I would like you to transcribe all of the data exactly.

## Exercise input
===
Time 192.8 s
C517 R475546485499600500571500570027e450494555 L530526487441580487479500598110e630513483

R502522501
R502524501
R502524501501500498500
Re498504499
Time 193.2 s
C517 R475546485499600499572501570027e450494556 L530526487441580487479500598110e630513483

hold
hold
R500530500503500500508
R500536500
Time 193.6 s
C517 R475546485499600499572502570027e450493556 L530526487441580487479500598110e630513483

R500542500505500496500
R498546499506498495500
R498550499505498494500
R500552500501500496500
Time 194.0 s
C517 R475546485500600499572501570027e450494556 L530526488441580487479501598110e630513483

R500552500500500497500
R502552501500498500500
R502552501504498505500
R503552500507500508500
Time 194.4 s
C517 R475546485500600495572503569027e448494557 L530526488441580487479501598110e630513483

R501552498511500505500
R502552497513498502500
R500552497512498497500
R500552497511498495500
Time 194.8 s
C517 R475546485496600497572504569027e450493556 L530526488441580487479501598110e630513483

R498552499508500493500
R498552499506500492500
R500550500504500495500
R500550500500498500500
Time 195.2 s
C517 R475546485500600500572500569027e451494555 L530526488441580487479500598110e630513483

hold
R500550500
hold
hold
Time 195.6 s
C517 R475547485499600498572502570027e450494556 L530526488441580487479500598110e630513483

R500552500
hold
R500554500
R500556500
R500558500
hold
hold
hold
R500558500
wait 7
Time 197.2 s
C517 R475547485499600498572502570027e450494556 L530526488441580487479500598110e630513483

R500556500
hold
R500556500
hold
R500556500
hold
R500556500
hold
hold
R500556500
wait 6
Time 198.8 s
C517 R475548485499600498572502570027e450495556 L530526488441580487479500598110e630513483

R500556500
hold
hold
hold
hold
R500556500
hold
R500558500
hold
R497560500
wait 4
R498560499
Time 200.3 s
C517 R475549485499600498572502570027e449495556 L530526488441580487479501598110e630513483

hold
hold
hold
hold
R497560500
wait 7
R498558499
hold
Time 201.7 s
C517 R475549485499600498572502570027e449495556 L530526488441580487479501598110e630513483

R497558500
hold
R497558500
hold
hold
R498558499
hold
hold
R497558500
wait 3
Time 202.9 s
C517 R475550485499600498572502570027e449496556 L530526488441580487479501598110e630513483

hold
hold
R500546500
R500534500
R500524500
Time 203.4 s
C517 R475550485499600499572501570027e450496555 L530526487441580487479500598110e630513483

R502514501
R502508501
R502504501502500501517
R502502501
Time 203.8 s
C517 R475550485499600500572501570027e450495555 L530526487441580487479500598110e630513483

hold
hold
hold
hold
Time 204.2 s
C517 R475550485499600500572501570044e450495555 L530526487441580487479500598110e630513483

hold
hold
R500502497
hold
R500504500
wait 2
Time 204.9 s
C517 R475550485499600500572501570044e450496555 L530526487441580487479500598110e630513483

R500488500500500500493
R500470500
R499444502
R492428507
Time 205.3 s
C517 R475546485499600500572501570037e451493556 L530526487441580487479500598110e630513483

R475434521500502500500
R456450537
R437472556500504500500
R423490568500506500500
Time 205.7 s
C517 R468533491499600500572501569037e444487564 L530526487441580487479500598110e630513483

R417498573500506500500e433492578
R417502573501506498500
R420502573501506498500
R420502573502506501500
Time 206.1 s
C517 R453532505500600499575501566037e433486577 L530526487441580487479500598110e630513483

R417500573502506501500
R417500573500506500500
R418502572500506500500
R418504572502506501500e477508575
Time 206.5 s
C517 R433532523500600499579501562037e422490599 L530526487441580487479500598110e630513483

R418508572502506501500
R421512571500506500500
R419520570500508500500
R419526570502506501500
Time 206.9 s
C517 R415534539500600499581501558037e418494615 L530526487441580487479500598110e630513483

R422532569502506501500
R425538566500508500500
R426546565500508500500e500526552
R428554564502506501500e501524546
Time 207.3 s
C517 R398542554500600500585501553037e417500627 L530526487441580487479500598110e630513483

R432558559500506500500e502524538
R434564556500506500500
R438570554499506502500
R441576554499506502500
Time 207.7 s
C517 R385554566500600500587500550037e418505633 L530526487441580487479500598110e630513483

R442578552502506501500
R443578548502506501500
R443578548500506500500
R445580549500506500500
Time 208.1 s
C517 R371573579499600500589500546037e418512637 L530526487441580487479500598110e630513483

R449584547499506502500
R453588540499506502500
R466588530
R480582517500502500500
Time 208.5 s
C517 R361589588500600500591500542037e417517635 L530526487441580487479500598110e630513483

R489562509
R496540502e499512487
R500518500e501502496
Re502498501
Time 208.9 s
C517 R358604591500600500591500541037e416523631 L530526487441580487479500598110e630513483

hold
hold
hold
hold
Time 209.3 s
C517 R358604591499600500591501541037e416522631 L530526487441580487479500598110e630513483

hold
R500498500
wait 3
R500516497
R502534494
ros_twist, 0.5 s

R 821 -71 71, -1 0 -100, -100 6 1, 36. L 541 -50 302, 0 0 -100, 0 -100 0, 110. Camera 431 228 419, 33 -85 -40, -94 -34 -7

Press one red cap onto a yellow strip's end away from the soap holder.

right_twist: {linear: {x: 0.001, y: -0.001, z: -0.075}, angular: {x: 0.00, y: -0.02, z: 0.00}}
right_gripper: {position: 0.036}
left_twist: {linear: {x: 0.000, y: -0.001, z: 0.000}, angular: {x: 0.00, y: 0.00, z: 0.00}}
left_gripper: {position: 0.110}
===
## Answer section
Time 192.8 s
C517 R475546485499600500571500570027e450494555 L530526487441580487479500598110e630513483

R502522501
R502524501
R502524501501500498500
Re498504499
Time 193.2 s
C517 R475546485499600499572501570027e450494556 L530526487441580487479500598110e630513483

hold
hold
R500530500503500500508
R500536500
Time 193.6 s
C517 R475546485499600499572502570027e450493556 L530526487441580487479500598110e630513483

R500542500505500496500
R498546499506498495500
R498550499505498494500
R500552500501500496500
Time 194.0 s
C517 R475546485500600499572501570027e450494556 L530526488441580487479501598110e630513483

R500552500500500497500
R502552501500498500500
R502552501504498505500
R503552500507500508500
Time 194.4 s
C517 R475546485500600495572503569027e448494557 L530526488441580487479501598110e630513483

R501552498511500505500
R502552497513498502500
R500552497512498497500
R500552497511498495500
Time 194.8 s
C517 R475546485496600497572504569027e450493556 L530526488441580487479501598110e630513483

R498552499508500493500
R498552499506500492500
R500550500504500495500
R500550500500498500500
Time 195.2 s
C517 R475546485500600500572500569027e451494555 L530526488441580487479500598110e630513483

hold
R500550500
hold
hold
Time 195.6 s
C517 R475547485499600498572502570027e450494556 L530526488441580487479500598110e630513483

R500552500
hold
R500554500
R500556500
R500558500
hold
hold
hold
R500558500
wait 7
Time 197.2 s
C517 R475547485499600498572502570027e450494556 L530526488441580487479500598110e630513483

R500556500
hold
R500556500
hold
R500556500
hold
R500556500
hold
hold
R500556500
wait 6
Time 198.8 s
C517 R475548485499600498572502570027e450495556 L530526488441580487479500598110e630513483

R500556500
hold
hold
hold
hold
R500556500
hold
R500558500
hold
R497560500
wait 4
R498560499
Time 200.3 s
C517 R475549485499600498572502570027e449495556 L530526488441580487479501598110e630513483

hold
hold
hold
hold
R497560500
wait 7
R498558499
hold
Time 201.7 s
C517 R475549485499600498572502570027e449495556 L530526488441580487479501598110e630513483

R497558500
hold
R497558500
hold
hold
R498558499
hold
hold
R497558500
wait 3
Time 202.9 s
C517 R475550485499600498572502570027e449496556 L530526488441580487479501598110e630513483

hold
hold
R500546500
R500534500
R500524500
Time 203.4 s
C517 R475550485499600499572501570027e450496555 L530526487441580487479500598110e630513483

R502514501
R502508501
R502504501502500501517
R502502501
Time 203.8 s
C517 R475550485499600500572501570027e450495555 L530526487441580487479500598110e630513483

hold
hold
hold
hold
Time 204.2 s
C517 R475550485499600500572501570044e450495555 L530526487441580487479500598110e630513483

hold
hold
R500502497
hold
R500504500
wait 2
Time 204.9 s
C517 R475550485499600500572501570044e450496555 L530526487441580487479500598110e630513483

R500488500500500500493
R500470500
R499444502
R492428507
Time 205.3 s
C517 R475546485499600500572501570037e451493556 L530526487441580487479500598110e630513483

R475434521500502500500
R456450537
R437472556500504500500
R423490568500506500500
Time 205.7 s
C517 R468533491499600500572501569037e444487564 L530526487441580487479500598110e630513483

R417498573500506500500e433492578
R417502573501506498500
R420502573501506498500
R420502573502506501500
Time 206.1 s
C517 R453532505500600499575501566037e433486577 L530526487441580487479500598110e630513483

R417500573502506501500
R417500573500506500500
R418502572500506500500
R418504572502506501500e477508575
Time 206.5 s
C517 R433532523500600499579501562037e422490599 L530526487441580487479500598110e630513483

R418508572502506501500
R421512571500506500500
R419520570500508500500
R419526570502506501500
Time 206.9 s
C517 R415534539500600499581501558037e418494615 L530526487441580487479500598110e630513483

R422532569502506501500
R425538566500508500500
R426546565500508500500e500526552
R428554564502506501500e501524546
Time 207.3 s
C517 R398542554500600500585501553037e417500627 L530526487441580487479500598110e630513483

R432558559500506500500e502524538
R434564556500506500500
R438570554499506502500
R441576554499506502500
Time 207.7 s
C517 R385554566500600500587500550037e418505633 L530526487441580487479500598110e630513483

R442578552502506501500
R443578548502506501500
R443578548500506500500
R445580549500506500500
Time 208.1 s
C517 R371573579499600500589500546037e418512637 L530526487441580487479500598110e630513483

R449584547499506502500
R453588540499506502500
R466588530
R480582517500502500500
Time 208.5 s
C517 R361589588500600500591500542037e417517635 L530526487441580487479500598110e630513483

R489562509
R496540502e499512487
R500518500e501502496
Re502498501
Time 208.9 s
C517 R358604591500600500591500541037e416523631 L530526487441580487479500598110e630513483

hold
hold
hold
hold
Time 209.3 s
C517 R358604591499600500591501541037e416522631 L530526487441580487479500598110e630513483

hold
R500498500
wait 3
R500516497
R502534494
ros_twist, 0.5 s

R 821 -71 71, -1 0 -100, -100 6 1, 36. L 541 -50 302, 0 0 -100, 0 -100 0, 110. Camera 431 228 419, 33 -85 -40, -94 -34 -7

Press one red cap onto a yellow strip's end away from the soap holder.

right_twist: {linear: {x: 0.001, y: -0.001, z: -0.075}, angular: {x: 0.00, y: -0.02, z: 0.00}}
right_gripper: {position: 0.036}
left_twist: {linear: {x: 0.000, y: -0.001, z: 0.000}, angular: {x: 0.00, y: 0.00, z: 0.00}}
left_gripper: {position: 0.110}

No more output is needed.